Robert Maher of the Governor’s Y2K Preparedness Committee suggests three ways Maine could be hurt. One source of trouble may come from petroleum-producing nations, which are not expected to be ready for the new year. That could hamper oil production, drying up supplies of gasoline and heating oil. The petroleum supply sitting in the pipeline will last three months, but according to Mr. Maher, the industry is not stockpiling.

A second way Maine could be affected is through medicine. Many of the pharmaceuticals our hospitals use every day are also made in these unprepared countries. Mr. Maher has spoken to Maine hospitals about storing an adequate supply, and some are cooperating.

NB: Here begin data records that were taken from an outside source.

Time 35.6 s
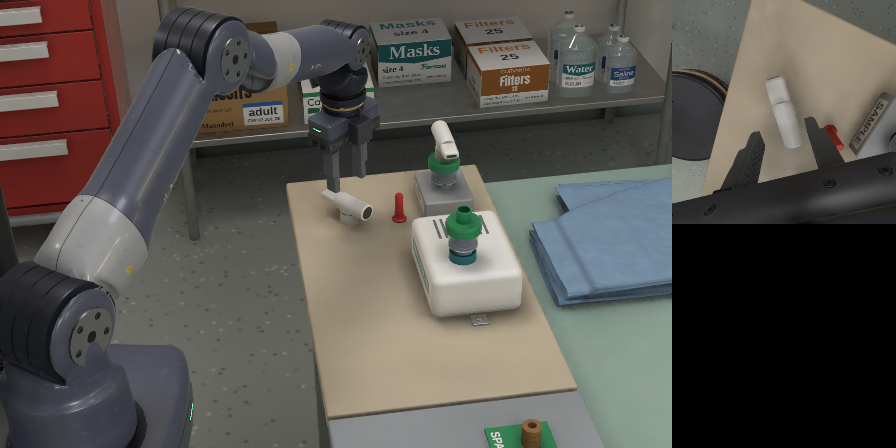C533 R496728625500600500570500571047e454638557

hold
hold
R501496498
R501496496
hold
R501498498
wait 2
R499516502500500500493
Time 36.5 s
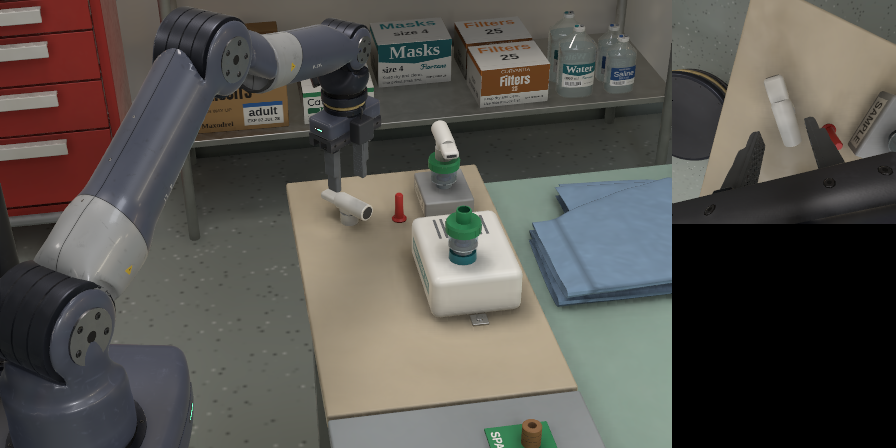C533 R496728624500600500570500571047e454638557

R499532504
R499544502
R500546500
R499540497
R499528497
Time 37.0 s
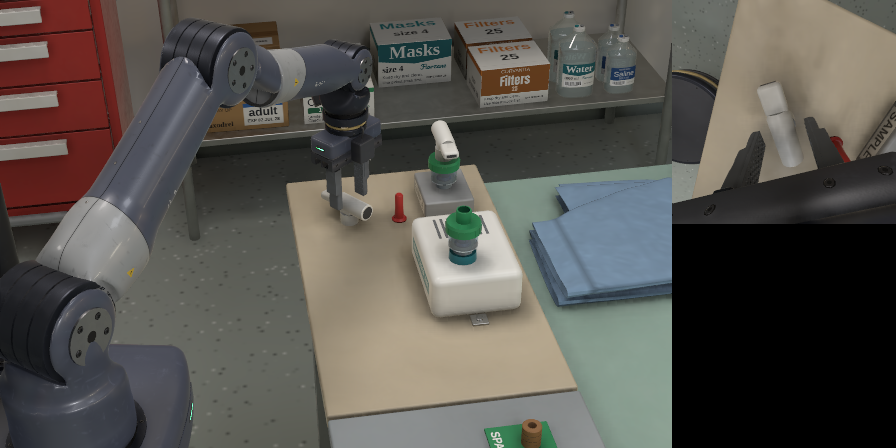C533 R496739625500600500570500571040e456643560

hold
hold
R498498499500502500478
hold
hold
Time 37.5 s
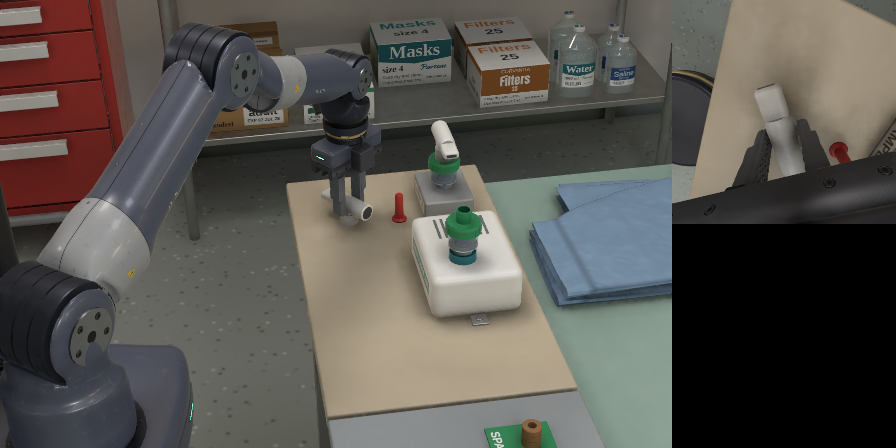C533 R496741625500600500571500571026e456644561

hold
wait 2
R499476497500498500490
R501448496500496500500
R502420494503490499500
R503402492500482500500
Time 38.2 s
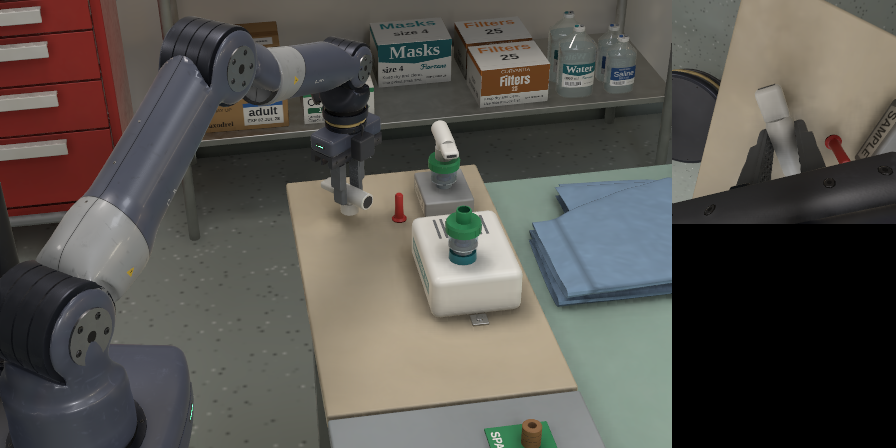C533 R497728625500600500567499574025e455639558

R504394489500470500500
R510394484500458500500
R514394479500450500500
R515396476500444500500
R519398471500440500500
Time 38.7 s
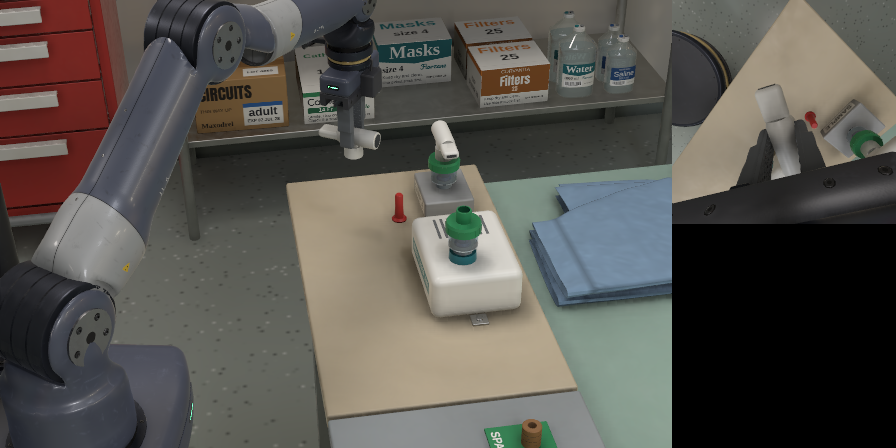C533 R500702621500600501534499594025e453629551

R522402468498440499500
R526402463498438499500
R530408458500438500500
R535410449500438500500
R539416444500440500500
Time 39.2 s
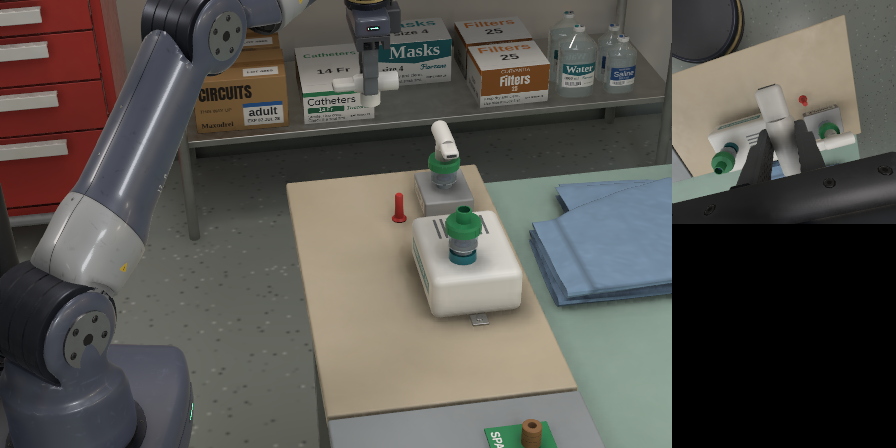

Nevertheless, patients should consider buying extra amounts of their necessary medications, if they are able to do so.

Third, telecommunications, particularly in central Europe, are expected to create problems — businesses that rely on those markets might be well-served by preparing for the worst. Air-traffic control systems throughout the world rely on computers and software that need to be Y2K compliant, so flying out of this country on the dawn of the new century seems a particularly adventuresome way to spend this holiday. Virgin Airlines, owned by that circumnavigating gadfly Richard Branson, will not be flying on the last day of this year and the first day of the next. Some adventures are just a little too dangerous, even for a celebration with the promise of this one.

With the answers to these problems largely out of Maine’s hands, perhaps the best course is to try to stay healthy, stay home on New Year’s and stoke the woodstove.